Sham wrote:6.) The Memphis Grizzlies and the Boston Celtics signed a player approved by the NBA whom according to the NBA had a career ending injury - FACT!
The adjudication by the NBA's doctors that Miles' injury was career ending was only speculative, and a prediction. It could never be anything else, such is the nature of the beast when you're trying to predict the future. The NBA put the 10 game ruling thing into place as a safeguard in case such a prediction ever turned out to be wrong, and, in this case, it was.11.) You are making an assumption that appearing in 10 NBA games constitutes a player being healthy enough to have an NBA career. There is no medical explanation for this being true. Anyone at any age with any level of health can stand on a court for 10 games.
Conversely, why was it any less healthy for Darius to return on his surgically repaired knee than it was for, say, Dikembe Mutombo to play these last three years? Of course, Darius risked popping his knee again every time he jumped, and causing perhaps lifelong damage to his knee. But for all we know, Mutombo could have been taking 3 years of walking pain-free from the back end of his life for each year that he backed up Yao Ming on the Rockets. He, too, risked a career ending injury every time he took the court and left the ground, because he too had decidedly haggard knees from several centuries of playing in the NBA. Medical teams may well have been able to say without fear of contradiction that, while Dikembe could play, he shouldn't. And remember that, of the two, it was Dikembe who suffered a career ender, not Darius.

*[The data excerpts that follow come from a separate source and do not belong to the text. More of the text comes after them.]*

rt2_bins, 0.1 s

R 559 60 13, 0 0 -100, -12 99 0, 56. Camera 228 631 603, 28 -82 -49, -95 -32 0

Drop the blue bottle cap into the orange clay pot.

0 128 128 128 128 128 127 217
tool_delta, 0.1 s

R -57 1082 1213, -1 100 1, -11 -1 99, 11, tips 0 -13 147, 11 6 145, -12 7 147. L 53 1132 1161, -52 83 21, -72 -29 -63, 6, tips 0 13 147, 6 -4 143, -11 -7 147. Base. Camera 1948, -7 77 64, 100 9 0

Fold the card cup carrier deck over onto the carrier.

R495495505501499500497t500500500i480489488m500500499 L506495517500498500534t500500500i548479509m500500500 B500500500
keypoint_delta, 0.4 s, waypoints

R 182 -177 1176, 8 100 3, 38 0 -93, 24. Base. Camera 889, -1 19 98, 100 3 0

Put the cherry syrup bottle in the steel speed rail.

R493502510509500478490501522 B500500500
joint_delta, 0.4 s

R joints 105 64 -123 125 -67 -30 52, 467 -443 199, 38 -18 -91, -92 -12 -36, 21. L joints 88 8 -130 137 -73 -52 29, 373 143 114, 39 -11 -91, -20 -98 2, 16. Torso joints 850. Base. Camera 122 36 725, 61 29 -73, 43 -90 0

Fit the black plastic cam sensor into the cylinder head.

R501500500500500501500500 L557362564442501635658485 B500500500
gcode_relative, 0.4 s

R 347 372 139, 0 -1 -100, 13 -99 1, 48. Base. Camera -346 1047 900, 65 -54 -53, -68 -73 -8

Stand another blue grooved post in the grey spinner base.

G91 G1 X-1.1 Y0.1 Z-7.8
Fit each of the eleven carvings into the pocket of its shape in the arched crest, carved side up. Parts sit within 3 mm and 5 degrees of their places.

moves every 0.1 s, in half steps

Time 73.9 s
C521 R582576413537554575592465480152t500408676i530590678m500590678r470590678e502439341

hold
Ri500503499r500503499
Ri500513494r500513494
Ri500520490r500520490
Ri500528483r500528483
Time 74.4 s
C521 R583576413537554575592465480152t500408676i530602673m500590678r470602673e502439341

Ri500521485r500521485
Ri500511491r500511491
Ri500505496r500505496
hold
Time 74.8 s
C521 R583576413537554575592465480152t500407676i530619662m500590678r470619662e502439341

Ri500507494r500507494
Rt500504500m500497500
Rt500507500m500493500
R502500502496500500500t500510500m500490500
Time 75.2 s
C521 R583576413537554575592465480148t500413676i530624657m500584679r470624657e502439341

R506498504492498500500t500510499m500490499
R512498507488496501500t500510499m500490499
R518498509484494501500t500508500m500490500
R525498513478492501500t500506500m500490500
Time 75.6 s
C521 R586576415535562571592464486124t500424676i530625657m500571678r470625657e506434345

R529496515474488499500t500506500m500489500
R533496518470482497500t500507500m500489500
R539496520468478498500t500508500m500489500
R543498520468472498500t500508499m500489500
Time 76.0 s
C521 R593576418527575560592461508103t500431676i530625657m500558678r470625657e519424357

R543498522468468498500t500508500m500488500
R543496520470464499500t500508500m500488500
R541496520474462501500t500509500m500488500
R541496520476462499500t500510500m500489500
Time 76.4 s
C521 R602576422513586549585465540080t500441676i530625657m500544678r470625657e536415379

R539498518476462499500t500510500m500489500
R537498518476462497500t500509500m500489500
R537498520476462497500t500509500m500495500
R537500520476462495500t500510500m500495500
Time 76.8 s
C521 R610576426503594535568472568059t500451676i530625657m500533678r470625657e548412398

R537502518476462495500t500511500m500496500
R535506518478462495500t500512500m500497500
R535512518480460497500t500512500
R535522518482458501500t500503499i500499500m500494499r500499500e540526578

More to the point - Darius didn't stand on the court for fleeting moments in 10 games. He was in a rotation for 34 games. The proof of his ability to not only take an NBA court, but to perform acceptably well on it, came from the fact that he did it. Sure, a yardstick as arbitrary as the 10 games one COULD, in theory, be manipulated by suiting up a pensioner and stapling them to the half court line for 5 seconds at the end of the first half for three weeks. But this didn't happen. Whatever Memphis' motives, Darius' health was acceptable.
No. You are wrong. The CBA clearly states that the NBA will assign an independent doctor to evaluate the injury of the player, then make a professional medical opinion on whether or not this injury is career ending. The doctor said "YES, DARIUS MILES HAS A CAREER ENDING INJURY". There is no gray area in this!!! If they go to the lengths to hire a doctor to determine if an injury is career ending then the only reasonable way to determine whether or not a player no longer has a career ending injury is for a doctor assigned by the NBA to make a professional medical determination that the previous career ending injury has healed to the point where he is healthy enough to resume an NBA career.
There is no standard set in the CBA for what defines a "career" in the NBA.
There is no standard of performance set in the CBA for defining a "career" in the NBA.
The only standard set in the CBA is the appearance in 10 games. In fact they do not even establish the amount of time on the court during those 10 games.
In fact NOTHING in the CBA states that appearing in 10 games shows ANY SIGN OF PROOF THAT A PLAYER DOES NOT HAVE A CAREER ENDING INJURY!!!
The salary cap relief is specifically provided for A CAREER ENDING INJURY which CAN ONLY BE DETERMINED BY THE INDEPENDENT DOCTOR!